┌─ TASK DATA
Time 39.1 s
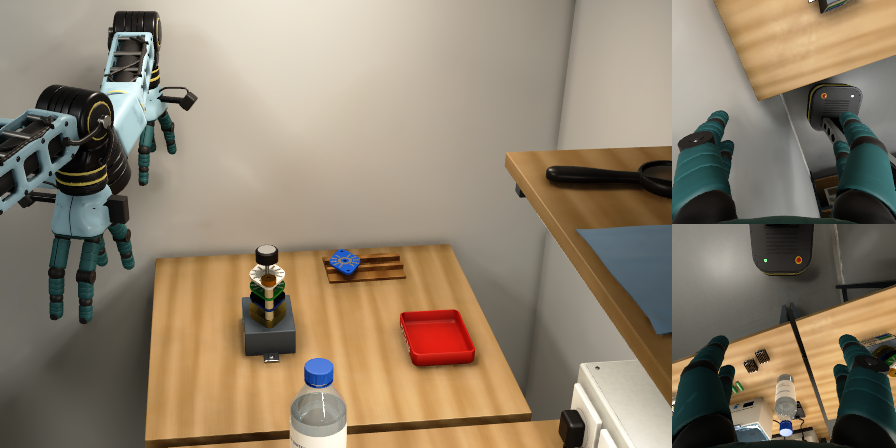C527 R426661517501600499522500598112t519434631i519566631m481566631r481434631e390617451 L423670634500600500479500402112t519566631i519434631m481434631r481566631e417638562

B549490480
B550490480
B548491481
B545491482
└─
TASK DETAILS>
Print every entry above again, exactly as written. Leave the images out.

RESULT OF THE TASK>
Time 39.1 s
C527 R426661517501600499522500598112t519434631i519566631m481566631r481434631e390617451 L423670634500600500479500402112t519566631i519434631m481434631r481566631e417638562

B549490480
B550490480
B548491481
B545491482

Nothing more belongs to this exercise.